Poetry:
Poems, 1870, 1881
Ballads and Sonnets, 1881
Collected Works, 1886
The Works of Dante Gabriel Rossetti, 1911 (William Michael Rossetti, editor)
Nonfiction:
Letters of Dante Gabriel Rossetti, 1965–1967 (4 volumes; Oswald Doughty and J. R. Wahl, editors)
Dante Gabriel Rossetti and Jane Morris: Their Correspondence, 1976 (John Bryson and Janet Camp Troxell, editors)
Dear Mr. Rossetti: The Letters of Dante Gabriel Rossetti and Hall Caine, 1878–1881, 2000 (Vivien Allen, editor)
Translation:
The Early Italian Poets, 1861 (revised as Dante and His Circle, 1874)
Gabriel Charles Dante Gabriel Rossetti (roh-ZEHT-ee) was born in London, May 12, 1828, the son of Gabriele Rossetti, a political refugee from Naples, and the brother of Christina Rossetti, the poet, and of William Michael Rossetti, later to be the historian of the Pre-Raphaelites. Rossetti attended King’s College School in London and then various art schools, finally becoming a student of Ford Madox Brown. In 1848 Rossetti and others founded the Pre-Raphaelite Brotherhood, which was to be a storm center in English art for many years. In 1850 they began their magazine, The Germ, in which Rossetti published some of his early poems. The paintings of the group were bitterly attacked by Charles Dickens and by the conventional critics; it was only through the influence of John Ruskin, then the aesthetic dictator of art and culture, that the public finally accepted the Pre-Raphaelites and their work. The group’s objective–to paint from nature and thereby overcome artificiality–led to a new style featuring spiritual, meditative qualities as expressed through beautiful women such as Christina Rossetti and other models.
In 1851 Rossetti became engaged to Elizabeth Siddall, whose peculiar beauty had fascinated him and who had become his model, and they were finally married in 1860. She suffered from tuberculosis; their marriage was unhappy because of Rossetti’s increasing indifference and infidelities, and in 1862 she died of an overdose of laudanum, probably a suicide. Then followed the melodramatic gesture of Rossetti’s burying the only manuscript of his poems in her coffin and the gruesome sequel of their exhumation in 1869.

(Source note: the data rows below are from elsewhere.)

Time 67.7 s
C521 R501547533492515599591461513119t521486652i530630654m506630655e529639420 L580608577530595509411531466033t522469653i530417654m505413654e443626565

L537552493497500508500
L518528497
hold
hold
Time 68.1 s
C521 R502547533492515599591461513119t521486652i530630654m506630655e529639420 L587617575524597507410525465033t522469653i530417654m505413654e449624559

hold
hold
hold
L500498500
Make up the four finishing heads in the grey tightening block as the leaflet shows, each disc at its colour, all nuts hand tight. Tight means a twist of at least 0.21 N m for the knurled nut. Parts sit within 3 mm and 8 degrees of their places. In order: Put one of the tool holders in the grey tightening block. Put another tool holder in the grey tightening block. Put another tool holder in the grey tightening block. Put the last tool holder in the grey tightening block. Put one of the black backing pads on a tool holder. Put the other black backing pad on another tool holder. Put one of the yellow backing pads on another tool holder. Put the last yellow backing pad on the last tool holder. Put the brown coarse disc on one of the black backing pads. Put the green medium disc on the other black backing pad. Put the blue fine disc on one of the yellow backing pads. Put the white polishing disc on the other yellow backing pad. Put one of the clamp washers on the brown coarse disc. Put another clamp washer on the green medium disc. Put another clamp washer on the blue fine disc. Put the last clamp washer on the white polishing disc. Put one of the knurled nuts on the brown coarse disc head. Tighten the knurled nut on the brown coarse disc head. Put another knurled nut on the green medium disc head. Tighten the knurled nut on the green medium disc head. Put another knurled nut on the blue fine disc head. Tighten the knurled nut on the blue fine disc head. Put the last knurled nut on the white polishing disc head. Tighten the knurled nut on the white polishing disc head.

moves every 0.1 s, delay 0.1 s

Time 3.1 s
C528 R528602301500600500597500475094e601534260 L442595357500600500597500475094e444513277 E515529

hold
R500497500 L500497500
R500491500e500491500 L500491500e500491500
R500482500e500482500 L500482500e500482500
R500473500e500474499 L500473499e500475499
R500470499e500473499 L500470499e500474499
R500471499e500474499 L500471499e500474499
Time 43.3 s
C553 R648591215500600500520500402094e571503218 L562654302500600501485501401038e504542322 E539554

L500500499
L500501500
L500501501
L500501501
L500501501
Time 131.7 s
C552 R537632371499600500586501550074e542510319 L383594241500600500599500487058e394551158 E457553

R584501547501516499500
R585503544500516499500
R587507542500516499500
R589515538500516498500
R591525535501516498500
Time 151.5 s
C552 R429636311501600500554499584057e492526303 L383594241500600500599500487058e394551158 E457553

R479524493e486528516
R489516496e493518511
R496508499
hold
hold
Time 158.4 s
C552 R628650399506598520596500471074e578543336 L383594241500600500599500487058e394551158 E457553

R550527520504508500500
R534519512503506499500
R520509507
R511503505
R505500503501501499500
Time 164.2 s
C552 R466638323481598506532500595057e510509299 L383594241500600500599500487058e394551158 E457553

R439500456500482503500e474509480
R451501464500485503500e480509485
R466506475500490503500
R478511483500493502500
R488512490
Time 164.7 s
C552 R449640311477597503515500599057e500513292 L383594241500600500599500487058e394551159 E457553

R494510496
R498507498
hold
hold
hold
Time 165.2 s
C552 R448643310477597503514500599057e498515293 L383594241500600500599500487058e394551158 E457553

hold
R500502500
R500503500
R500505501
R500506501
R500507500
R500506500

Very early, Rossetti came under the influence of Thomas Percy’s Reliques (1765), the poems of Sir Walter Scott, and various medieval romances. These influences, plus the avowed medievalism of the Pre-Raphaelites, gave to his poetry its particular tone. He excelled in the imitation or adaption of the border ballads; his “Sister Helen” has been considered one of the best literary ballads of the nineteenth century. To the stark language of the old poems he added the luxuriant coloring and mysticism of the Pre-Raphaelites. His sonnet sequence, “The House of Life,” inspired by his love for Elizabeth Siddall and Jane Morris, has also been highly praised.
After 1868 Rossetti became subject to fits of melancholia, aggravated by the attack on him in 1871 by Robert Buchanan in an anonymous essay titled “The Fleshly School of Poetry” and reissued the next year in an expanded form as a pamphlet. Buchanan’s complaint was that Rossetti’s 1870 volume, Poems, placed more emphasis on the value of erotic love than on the value of spirituality and aesthetics. Indeed, poems such as “Love’s Nocturne,” “Troy Town,” “Eden Bower,” and “Sister Helen” all dwell on the erotic power of beautiful women. They also betray Rossetti’s fear of such power and its potential to destroy.
Rossetti’s failing eyesight eventually made him abandon painting for poetry. His last years were made bearable only through the devoted attention of his brother. He died April 9, 1882, at Birchington, near Margate.